On an unrelated note, I halved my antidepressant medication several weeks ago. I had been feeling great, I have the ultimate goal of weaning off of it one day, and with the warmer weather and longer days coming I thought the timing was good. The side effects of cutting down the medication were rough at first (I felt lightheaded and dizzy for weeks), but I was finally feeling normal and good. Until Sunday night.
After about two days of watching me mope around the house over a basketball loss, my husband told me it was time to re-up my medication. His comment made me angry. I thought he was not giving me proper credit for my ability to fend the depression off myself. I am tough. I am strong. I am a working mother of three who runs marathons and has successfully fought depression my entire adult life. He was not giving me enough time to tough it out.

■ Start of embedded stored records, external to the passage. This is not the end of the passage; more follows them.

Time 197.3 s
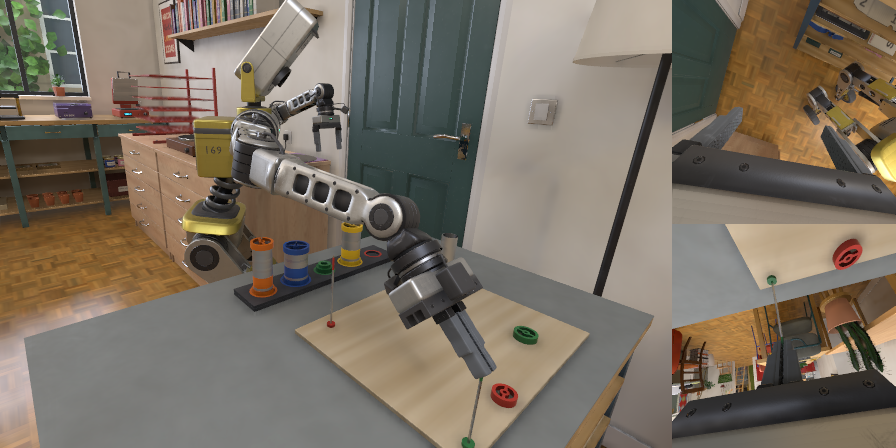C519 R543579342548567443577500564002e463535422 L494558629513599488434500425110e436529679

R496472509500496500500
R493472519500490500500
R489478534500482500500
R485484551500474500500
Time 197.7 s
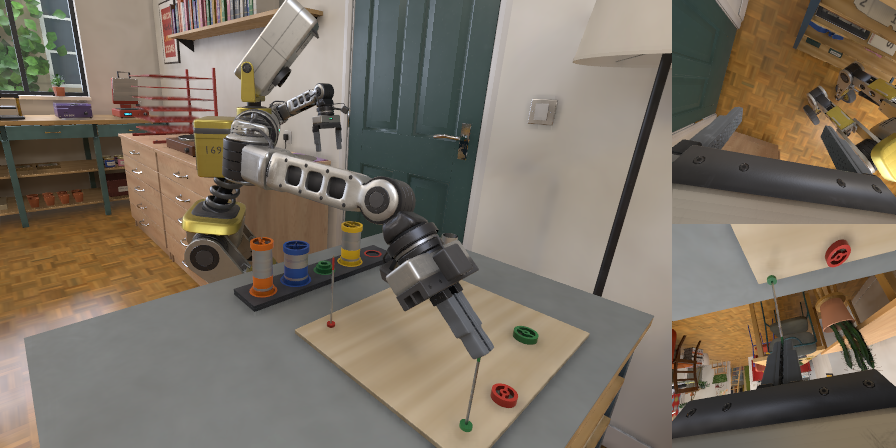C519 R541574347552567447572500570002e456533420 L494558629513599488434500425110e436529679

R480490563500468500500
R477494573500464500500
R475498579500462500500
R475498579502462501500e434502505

But that is the thing about depression. It does not care who you are, what you have done, how tough you think you are or how determined you are. Depression takes over the rational part of your brain. It renders you unable to see or feel the good in your life. Stifling out the sunshine and beauty, you feel like you are walking through mud. Basic tasks like taking a shower and getting dressed feel Herculean. Depression is a silent killer because many of those who suffer are so stoic that you would never know they are suffering. But make no doubt that it is indeed a killer. When left untreated or treated improperly, depression can be terminal.

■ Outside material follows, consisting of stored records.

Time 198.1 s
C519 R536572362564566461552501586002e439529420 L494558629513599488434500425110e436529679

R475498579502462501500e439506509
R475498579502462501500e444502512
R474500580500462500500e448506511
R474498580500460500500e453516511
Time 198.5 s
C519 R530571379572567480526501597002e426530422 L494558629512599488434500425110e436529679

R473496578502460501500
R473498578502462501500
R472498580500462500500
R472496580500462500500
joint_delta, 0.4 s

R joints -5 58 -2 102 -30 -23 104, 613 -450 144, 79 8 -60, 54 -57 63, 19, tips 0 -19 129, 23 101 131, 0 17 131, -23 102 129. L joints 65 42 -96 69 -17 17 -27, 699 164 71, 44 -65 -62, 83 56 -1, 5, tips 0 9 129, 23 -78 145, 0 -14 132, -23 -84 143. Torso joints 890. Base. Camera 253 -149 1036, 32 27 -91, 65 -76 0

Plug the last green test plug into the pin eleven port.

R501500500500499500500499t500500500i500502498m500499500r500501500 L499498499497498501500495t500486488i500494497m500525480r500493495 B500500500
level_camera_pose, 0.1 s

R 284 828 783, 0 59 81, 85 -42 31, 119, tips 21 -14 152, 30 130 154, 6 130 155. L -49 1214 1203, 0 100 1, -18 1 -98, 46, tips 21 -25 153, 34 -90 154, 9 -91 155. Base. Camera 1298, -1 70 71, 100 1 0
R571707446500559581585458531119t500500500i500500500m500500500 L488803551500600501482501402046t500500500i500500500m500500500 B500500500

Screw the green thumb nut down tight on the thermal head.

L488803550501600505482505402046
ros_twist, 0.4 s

I wrestled with the demons in my head for a couple of days about going back to my full dose of medication, but I got tired of walking through the mud. My husband and kids deserve more. I deserve more. If I were a diabetic using insulin or a patient with high blood pressure taking high blood pressure medication to manage my blood pressure, I would not deny my body the medication that it so badly needs. And although we do not have a test to medically quantify it yet, I have a deficiency or imbalance in my brain that the medication helps repair. I know this because just two days after returning to my full dose I already feel better. I can get dressed with ease. I do not feel like I am going to burst into tears at any second. I do not feel like an elephant is sitting on my chest. And I can get on the plane to Houston with my family and feel the moments of joy as we spend time with friends celebrating my birthday and watching the Final Four. Yes, I still feel sad that Virginia will not be there, but I feel proud of what they accomplished this season and I feel hopeful that one day they will make the Final Four, Tony Bennett will cut down the nets, and when they do it will be that much sweeter. And I will get to cry tears of joy.